A partire da domani 1 dicembre gli utenti di telefonia fissa non saranno più obbligati ad utilizzare i modem forniti dal gestore telefonico. A sancirlo è la delibera di Agcom 348/18/CONS con la quale l’Italia si uniforma alla direttiva UE a tal proposito. Nella delibera dell’autorità garante delle comunicazioni viene infatti sancito che gli operatori devono lasciare liberi gli utenti di scegliersi il modem che preferiscono, senza limitazioni di alcun tipo.

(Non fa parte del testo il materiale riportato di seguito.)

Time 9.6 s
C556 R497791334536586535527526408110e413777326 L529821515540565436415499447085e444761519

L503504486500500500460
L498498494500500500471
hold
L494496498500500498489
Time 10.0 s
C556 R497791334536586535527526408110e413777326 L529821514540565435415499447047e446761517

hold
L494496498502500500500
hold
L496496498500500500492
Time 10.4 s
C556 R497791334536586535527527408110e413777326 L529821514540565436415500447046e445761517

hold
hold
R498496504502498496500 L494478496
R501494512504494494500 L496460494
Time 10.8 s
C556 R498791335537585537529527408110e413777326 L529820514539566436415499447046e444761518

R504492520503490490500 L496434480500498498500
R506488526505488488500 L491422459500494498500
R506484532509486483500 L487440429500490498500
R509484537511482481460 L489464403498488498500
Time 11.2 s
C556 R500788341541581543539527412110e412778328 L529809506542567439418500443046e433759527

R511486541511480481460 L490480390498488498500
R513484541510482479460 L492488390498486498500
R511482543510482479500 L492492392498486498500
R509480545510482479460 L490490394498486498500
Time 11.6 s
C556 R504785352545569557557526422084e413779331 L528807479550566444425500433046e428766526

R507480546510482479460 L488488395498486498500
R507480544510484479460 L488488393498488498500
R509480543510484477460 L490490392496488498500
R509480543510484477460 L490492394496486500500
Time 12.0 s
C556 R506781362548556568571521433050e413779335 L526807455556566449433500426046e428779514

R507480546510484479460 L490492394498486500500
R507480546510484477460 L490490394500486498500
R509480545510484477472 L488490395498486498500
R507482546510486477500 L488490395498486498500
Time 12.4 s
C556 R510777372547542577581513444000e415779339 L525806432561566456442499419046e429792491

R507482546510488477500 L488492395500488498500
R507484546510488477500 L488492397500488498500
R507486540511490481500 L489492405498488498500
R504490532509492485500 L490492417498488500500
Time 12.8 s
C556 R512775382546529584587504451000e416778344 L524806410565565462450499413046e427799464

Gli operatori sono inoltre obbligati a fornire a nuovi e vecchi clienti due differenti tipi di contratto: uno in cui viene fornita loro la possibilità di affittare un modem in comodato d’uso, con relativo prezzo di noleggio, installazione e gestione chiaramente indicati nel prospetto di pagamento ed uno in cui viene lasciata loro la possibilità di scegliere un modem di un altro fornitore senza costi aggiuntivi. Per i clienti che sceglieranno questa seconda opzione, il fornitore dovrà comunque offrire dei manuali (online o cartacei) per favorire l’istallazione del dispositivo che sarà a carico dell’utente, così come il costo di acquisto e quello della relativa manutenzione.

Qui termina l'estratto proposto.